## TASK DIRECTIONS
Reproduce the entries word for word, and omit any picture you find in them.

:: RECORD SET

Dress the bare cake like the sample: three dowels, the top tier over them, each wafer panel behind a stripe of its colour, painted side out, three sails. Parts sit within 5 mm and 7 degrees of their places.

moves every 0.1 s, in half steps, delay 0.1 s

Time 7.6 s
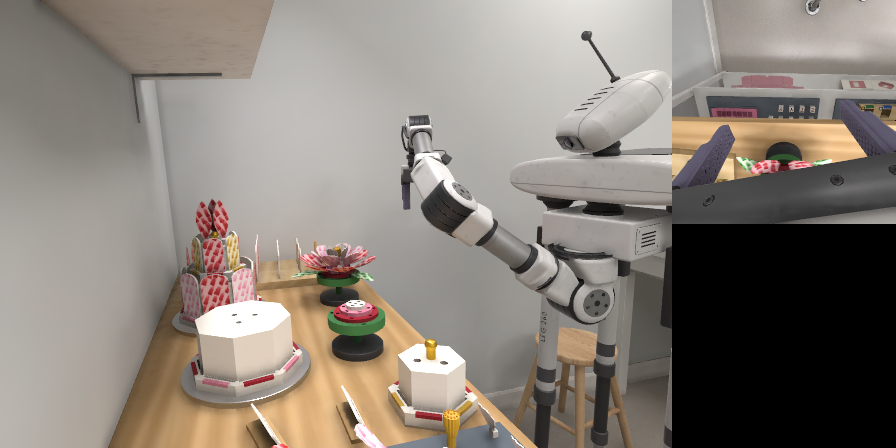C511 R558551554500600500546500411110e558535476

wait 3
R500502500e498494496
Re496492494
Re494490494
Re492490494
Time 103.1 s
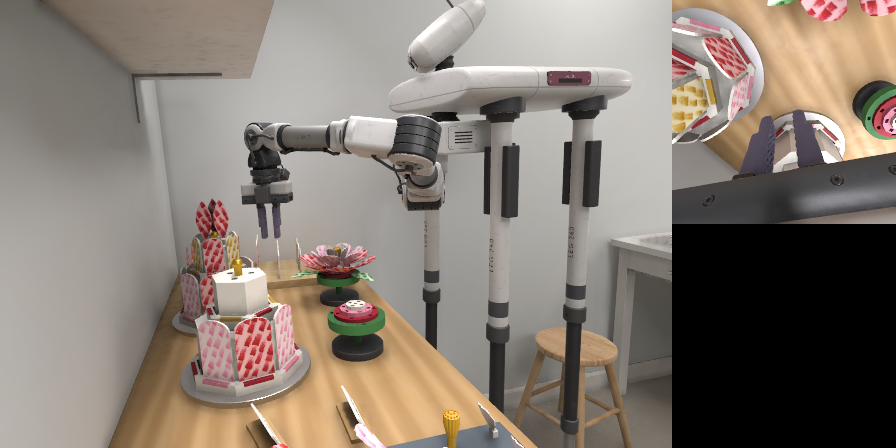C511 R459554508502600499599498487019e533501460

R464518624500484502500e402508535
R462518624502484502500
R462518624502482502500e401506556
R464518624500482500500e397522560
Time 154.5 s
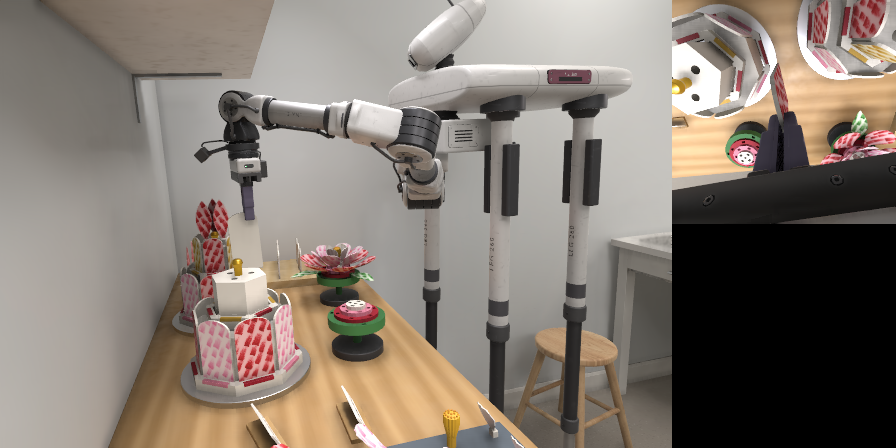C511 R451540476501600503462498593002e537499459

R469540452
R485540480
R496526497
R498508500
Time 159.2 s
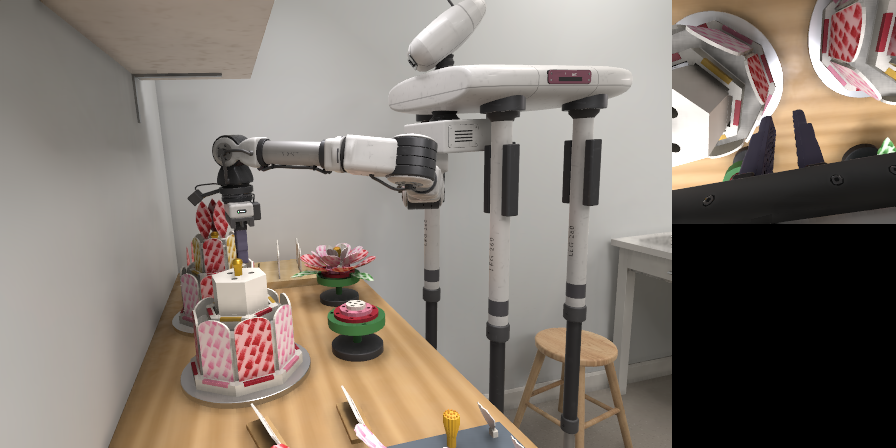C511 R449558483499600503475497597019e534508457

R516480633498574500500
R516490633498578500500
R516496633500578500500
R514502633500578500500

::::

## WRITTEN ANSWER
Dress the bare cake like the sample: three dowels, the top tier over them, each wafer panel behind a stripe of its colour, painted side out, three sails. Parts sit within 5 mm and 7 degrees of their places.

moves every 0.1 s, in half steps, delay 0.1 s

Time 7.6 s
C511 R558551554500600500546500411110e558535476

wait 3
R500502500e498494496
Re496492494
Re494490494
Re492490494
Time 103.1 s
C511 R459554508502600499599498487019e533501460

R464518624500484502500e402508535
R462518624502484502500
R462518624502482502500e401506556
R464518624500482500500e397522560
Time 154.5 s
C511 R451540476501600503462498593002e537499459

R469540452
R485540480
R496526497
R498508500
Time 159.2 s
C511 R449558483499600503475497597019e534508457

R516480633498574500500
R516490633498578500500
R516496633500578500500
R514502633500578500500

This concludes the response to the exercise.